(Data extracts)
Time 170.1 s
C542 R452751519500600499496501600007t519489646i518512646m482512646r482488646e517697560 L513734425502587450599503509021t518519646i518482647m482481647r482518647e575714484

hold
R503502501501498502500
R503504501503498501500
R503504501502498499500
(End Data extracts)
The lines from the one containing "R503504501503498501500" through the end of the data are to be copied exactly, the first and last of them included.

R503504501503498501500
R503504501502498499500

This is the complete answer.